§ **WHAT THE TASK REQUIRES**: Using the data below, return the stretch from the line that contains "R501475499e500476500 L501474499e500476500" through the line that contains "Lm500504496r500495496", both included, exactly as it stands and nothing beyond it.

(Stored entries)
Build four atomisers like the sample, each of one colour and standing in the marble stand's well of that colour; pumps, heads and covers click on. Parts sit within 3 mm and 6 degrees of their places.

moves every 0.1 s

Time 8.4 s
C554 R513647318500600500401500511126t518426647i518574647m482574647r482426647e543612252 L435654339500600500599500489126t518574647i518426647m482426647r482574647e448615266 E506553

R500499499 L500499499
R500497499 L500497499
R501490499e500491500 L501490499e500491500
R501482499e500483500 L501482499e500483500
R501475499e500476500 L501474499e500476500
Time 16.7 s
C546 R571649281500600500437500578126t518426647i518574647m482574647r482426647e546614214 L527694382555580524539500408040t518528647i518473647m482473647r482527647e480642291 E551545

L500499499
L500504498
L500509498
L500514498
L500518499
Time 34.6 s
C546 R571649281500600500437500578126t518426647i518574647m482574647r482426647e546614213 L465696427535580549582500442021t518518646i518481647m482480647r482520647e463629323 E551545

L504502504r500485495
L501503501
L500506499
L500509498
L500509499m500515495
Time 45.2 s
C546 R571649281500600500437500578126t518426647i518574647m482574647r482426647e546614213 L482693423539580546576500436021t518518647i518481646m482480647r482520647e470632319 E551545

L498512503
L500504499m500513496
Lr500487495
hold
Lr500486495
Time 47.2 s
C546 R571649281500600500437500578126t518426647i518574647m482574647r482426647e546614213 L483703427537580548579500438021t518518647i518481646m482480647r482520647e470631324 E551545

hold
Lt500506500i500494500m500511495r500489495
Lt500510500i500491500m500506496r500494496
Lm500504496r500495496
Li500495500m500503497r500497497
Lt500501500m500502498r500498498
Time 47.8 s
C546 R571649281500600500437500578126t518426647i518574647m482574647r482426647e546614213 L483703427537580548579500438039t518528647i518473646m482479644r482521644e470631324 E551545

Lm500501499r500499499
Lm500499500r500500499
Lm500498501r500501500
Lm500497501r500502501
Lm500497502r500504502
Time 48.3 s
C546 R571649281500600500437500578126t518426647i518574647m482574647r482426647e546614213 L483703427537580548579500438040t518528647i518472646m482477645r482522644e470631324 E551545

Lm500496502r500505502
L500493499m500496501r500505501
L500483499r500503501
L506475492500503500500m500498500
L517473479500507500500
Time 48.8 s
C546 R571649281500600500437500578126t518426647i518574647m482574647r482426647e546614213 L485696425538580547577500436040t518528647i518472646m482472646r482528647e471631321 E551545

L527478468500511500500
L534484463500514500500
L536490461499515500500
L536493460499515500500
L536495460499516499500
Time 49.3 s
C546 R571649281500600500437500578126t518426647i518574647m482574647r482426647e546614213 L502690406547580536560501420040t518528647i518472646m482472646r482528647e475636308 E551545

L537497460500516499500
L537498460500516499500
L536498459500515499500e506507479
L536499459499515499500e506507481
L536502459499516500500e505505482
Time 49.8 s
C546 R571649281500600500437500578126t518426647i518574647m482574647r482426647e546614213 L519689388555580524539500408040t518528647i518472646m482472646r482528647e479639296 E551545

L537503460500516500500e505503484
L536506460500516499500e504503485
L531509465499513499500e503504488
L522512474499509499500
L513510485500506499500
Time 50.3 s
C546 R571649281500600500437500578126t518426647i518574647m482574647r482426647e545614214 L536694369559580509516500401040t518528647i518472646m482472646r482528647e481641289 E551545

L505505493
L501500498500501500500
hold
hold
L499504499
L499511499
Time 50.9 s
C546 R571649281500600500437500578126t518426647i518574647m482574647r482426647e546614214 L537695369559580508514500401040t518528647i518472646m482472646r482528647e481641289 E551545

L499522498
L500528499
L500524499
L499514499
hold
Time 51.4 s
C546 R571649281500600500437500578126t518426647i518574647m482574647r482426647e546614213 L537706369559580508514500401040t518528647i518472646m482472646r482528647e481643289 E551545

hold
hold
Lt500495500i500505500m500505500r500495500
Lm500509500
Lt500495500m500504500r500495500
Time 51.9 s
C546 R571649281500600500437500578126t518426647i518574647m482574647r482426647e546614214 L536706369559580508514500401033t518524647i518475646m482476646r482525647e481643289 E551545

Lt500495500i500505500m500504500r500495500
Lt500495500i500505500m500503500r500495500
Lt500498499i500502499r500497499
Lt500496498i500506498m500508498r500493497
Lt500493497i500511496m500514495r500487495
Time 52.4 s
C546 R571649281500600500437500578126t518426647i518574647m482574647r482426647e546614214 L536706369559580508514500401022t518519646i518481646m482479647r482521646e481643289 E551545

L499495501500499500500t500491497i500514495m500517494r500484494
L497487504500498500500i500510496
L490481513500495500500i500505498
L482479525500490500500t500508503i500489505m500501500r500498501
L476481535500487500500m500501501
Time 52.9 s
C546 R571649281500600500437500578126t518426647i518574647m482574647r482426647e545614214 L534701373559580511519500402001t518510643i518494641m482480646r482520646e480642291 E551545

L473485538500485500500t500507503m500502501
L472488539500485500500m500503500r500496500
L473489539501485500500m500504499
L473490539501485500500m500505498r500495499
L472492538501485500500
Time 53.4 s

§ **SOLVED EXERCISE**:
R501475499e500476500 L501474499e500476500
Time 16.7 s
C546 R571649281500600500437500578126t518426647i518574647m482574647r482426647e546614214 L527694382555580524539500408040t518528647i518473647m482473647r482527647e480642291 E551545

L500499499
L500504498
L500509498
L500514498
L500518499
Time 34.6 s
C546 R571649281500600500437500578126t518426647i518574647m482574647r482426647e546614213 L465696427535580549582500442021t518518646i518481647m482480647r482520647e463629323 E551545

L504502504r500485495
L501503501
L500506499
L500509498
L500509499m500515495
Time 45.2 s
C546 R571649281500600500437500578126t518426647i518574647m482574647r482426647e546614213 L482693423539580546576500436021t518518647i518481646m482480647r482520647e470632319 E551545

L498512503
L500504499m500513496
Lr500487495
hold
Lr500486495
Time 47.2 s
C546 R571649281500600500437500578126t518426647i518574647m482574647r482426647e546614213 L483703427537580548579500438021t518518647i518481646m482480647r482520647e470631324 E551545

hold
Lt500506500i500494500m500511495r500489495
Lt500510500i500491500m500506496r500494496
Lm500504496r500495496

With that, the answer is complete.